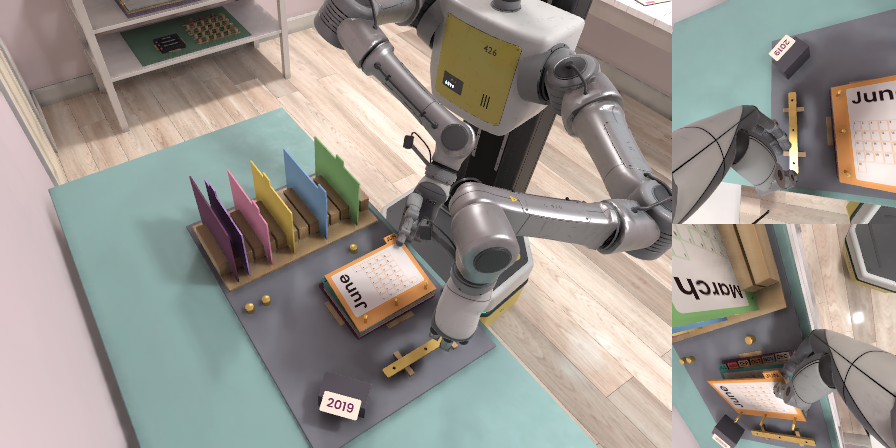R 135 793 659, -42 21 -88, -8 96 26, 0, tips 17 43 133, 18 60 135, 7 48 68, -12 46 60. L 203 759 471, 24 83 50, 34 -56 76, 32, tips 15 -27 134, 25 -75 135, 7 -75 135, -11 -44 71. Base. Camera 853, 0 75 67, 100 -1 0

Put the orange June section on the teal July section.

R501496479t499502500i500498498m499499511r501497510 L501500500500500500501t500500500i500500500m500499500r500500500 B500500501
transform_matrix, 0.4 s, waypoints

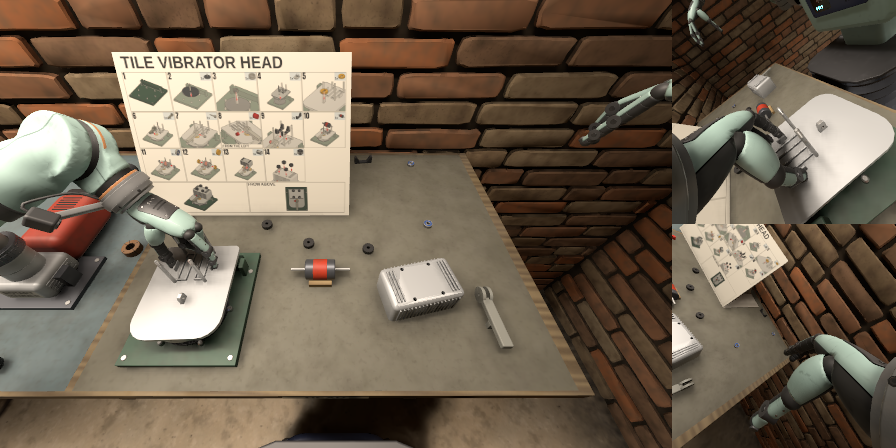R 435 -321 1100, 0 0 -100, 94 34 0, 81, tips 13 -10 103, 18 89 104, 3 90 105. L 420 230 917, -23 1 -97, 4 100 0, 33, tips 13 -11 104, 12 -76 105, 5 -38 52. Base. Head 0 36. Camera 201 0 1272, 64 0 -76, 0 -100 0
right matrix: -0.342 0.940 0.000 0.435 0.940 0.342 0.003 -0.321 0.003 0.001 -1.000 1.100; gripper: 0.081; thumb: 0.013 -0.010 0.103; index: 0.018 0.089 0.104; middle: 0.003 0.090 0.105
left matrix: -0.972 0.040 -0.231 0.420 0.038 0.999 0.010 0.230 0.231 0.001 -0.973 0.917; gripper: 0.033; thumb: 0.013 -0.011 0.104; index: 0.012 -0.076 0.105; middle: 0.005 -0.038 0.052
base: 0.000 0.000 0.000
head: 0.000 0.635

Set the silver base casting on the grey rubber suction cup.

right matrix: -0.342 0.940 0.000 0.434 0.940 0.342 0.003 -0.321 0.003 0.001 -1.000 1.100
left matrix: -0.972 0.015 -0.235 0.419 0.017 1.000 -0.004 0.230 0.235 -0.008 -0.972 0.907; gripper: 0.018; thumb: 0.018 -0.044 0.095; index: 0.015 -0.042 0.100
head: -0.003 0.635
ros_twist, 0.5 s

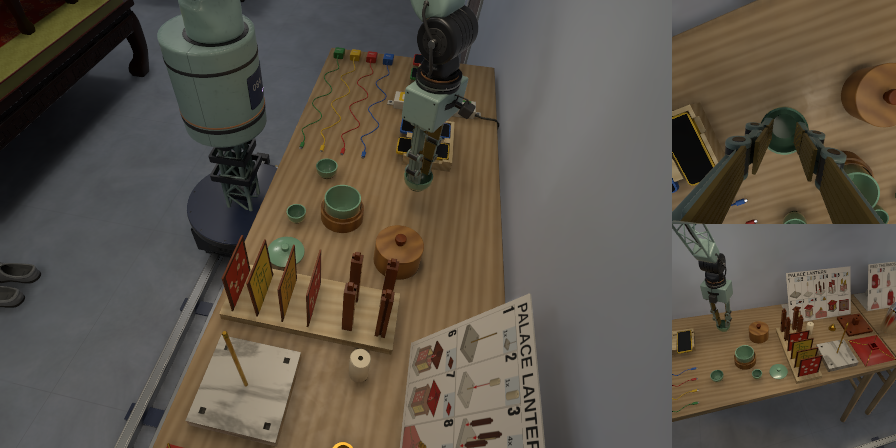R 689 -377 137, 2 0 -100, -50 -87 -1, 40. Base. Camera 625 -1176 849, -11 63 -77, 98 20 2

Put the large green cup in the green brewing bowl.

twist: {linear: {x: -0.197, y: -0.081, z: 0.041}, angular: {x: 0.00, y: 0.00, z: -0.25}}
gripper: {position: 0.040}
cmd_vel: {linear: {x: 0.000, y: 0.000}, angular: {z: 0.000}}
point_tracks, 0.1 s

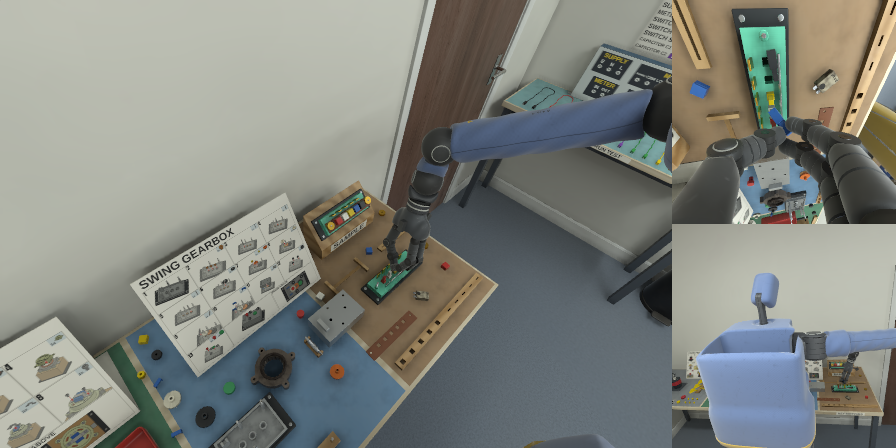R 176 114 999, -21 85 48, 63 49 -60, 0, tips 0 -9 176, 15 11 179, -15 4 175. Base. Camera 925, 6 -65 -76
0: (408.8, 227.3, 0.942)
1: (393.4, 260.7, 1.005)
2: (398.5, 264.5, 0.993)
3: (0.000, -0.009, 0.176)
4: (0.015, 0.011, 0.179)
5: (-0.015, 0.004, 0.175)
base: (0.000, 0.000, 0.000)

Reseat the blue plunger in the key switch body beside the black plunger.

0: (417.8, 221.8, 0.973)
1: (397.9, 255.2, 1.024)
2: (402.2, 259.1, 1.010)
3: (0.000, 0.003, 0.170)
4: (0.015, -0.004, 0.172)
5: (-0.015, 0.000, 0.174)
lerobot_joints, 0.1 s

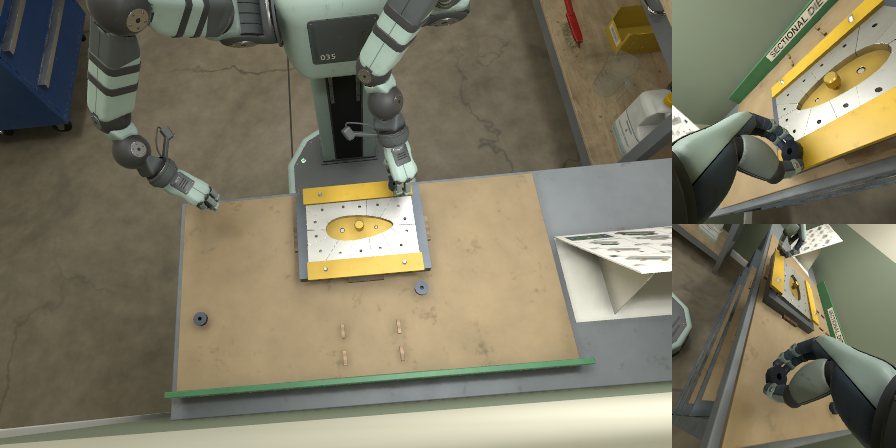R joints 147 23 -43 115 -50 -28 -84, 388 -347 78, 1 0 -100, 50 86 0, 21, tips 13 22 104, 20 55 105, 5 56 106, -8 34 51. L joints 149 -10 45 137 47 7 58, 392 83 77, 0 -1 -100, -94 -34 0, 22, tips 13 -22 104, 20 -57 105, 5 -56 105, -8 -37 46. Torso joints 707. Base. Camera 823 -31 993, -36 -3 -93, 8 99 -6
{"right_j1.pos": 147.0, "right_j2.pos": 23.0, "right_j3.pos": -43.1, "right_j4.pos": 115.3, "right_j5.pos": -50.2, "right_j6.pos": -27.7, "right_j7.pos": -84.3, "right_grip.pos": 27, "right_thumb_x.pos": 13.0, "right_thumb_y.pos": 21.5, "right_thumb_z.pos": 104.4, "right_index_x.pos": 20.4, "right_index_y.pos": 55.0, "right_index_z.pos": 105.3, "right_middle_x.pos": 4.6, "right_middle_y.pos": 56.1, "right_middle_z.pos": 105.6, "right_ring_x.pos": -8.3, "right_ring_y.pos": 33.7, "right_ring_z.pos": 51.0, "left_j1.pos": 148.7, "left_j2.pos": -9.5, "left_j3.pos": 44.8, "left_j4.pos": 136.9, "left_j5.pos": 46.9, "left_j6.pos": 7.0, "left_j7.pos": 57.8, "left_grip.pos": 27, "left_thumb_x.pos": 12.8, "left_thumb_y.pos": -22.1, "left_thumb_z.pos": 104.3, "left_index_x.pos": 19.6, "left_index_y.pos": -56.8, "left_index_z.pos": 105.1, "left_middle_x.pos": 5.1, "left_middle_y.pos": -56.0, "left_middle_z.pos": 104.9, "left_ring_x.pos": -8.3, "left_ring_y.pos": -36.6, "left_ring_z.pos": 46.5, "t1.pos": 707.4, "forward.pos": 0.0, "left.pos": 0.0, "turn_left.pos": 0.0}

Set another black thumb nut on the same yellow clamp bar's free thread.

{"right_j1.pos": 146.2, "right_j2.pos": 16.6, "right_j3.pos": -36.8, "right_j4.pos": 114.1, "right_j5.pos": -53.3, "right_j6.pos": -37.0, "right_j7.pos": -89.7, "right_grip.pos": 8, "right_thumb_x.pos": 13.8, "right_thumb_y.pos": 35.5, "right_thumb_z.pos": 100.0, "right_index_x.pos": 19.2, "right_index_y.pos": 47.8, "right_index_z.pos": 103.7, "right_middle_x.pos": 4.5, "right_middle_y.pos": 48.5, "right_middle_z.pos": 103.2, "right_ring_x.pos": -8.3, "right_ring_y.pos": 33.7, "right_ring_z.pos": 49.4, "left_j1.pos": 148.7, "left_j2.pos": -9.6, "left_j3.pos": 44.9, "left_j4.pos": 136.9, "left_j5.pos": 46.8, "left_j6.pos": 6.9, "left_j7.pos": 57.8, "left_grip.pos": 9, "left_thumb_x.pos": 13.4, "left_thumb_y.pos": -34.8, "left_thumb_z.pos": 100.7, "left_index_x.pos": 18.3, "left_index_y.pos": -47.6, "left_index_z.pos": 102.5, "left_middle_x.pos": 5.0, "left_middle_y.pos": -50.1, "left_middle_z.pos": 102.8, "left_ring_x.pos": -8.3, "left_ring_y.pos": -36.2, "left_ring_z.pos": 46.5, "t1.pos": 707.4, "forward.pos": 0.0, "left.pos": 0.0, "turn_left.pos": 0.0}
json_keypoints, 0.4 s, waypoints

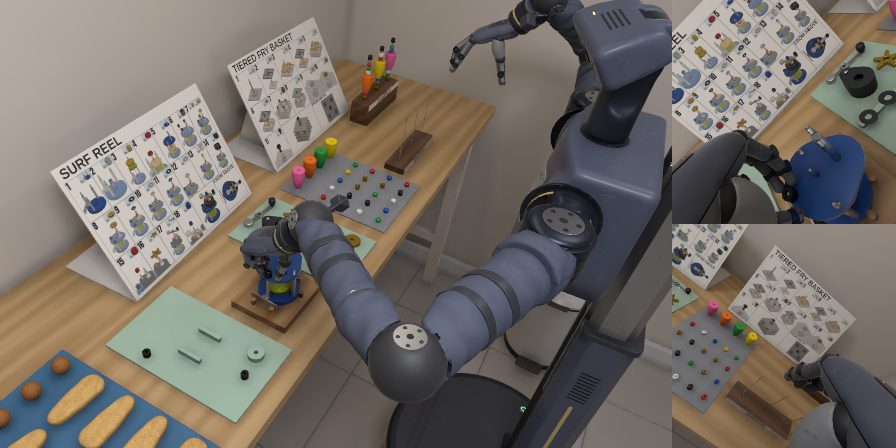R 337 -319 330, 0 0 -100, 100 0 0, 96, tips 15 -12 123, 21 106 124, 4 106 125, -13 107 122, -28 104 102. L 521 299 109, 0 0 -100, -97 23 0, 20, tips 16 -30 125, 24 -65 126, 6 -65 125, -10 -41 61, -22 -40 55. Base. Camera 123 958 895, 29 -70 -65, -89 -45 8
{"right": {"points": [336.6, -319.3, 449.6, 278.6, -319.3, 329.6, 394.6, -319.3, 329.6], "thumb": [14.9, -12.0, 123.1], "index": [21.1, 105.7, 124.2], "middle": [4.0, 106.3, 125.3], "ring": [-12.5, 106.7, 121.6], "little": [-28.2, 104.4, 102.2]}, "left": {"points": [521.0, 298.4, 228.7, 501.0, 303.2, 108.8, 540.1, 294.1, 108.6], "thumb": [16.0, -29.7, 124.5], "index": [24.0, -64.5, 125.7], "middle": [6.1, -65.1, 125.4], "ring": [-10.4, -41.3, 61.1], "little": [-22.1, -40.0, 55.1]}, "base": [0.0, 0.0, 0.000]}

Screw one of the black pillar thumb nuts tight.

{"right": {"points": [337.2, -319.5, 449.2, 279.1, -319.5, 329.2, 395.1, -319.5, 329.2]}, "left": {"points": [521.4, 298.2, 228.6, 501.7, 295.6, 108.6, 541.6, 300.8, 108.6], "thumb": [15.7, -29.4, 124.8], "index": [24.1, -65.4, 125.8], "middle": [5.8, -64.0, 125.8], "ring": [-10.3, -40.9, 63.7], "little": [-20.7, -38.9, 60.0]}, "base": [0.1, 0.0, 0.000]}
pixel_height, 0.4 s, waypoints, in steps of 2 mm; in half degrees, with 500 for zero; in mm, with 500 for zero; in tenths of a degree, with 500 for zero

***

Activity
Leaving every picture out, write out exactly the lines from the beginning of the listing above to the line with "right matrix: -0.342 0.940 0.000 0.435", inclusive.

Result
R 135 793 659, -42 21 -88, -8 96 26, 0, tips 17 43 133, 18 60 135, 7 48 68, -12 46 60. L 203 759 471, 24 83 50, 34 -56 76, 32, tips 15 -27 134, 25 -75 135, 7 -75 135, -11 -44 71. Base. Camera 853, 0 75 67, 100 -1 0

Put the orange June section on the teal July section.

R501496479t499502500i500498498m499499511r501497510 L501500500500500500501t500500500i500500500m500499500r500500500 B500500501
transform_matrix, 0.4 s, waypoints

R 435 -321 1100, 0 0 -100, 94 34 0, 81, tips 13 -10 103, 18 89 104, 3 90 105. L 420 230 917, -23 1 -97, 4 100 0, 33, tips 13 -11 104, 12 -76 105, 5 -38 52. Base. Head 0 36. Camera 201 0 1272, 64 0 -76, 0 -100 0
right matrix: -0.342 0.940 0.000 0.435 0.940 0.342 0.003 -0.321 0.003 0.001 -1.000 1.100; gripper: 0.081; thumb: 0.013 -0.010 0.103; index: 0.018 0.089 0.104; middle: 0.003 0.090 0.105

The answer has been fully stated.